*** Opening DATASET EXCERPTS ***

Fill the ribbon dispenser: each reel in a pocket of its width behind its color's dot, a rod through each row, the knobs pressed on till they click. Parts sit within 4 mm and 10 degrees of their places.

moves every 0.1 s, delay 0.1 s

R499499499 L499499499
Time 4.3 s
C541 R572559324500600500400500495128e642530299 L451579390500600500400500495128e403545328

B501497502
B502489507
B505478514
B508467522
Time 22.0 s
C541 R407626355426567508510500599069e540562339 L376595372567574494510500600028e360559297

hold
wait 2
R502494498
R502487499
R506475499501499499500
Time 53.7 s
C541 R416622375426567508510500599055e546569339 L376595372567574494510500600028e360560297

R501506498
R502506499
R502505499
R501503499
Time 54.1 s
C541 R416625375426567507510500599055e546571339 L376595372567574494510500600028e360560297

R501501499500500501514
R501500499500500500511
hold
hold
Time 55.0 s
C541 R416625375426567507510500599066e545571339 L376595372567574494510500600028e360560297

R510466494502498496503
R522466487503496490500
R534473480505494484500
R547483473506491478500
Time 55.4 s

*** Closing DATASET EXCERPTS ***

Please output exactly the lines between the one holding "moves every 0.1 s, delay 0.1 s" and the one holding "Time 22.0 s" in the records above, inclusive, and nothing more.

moves every 0.1 s, delay 0.1 s

R499499499 L499499499
Time 4.3 s
C541 R572559324500600500400500495128e642530299 L451579390500600500400500495128e403545328

B501497502
B502489507
B505478514
B508467522
Time 22.0 s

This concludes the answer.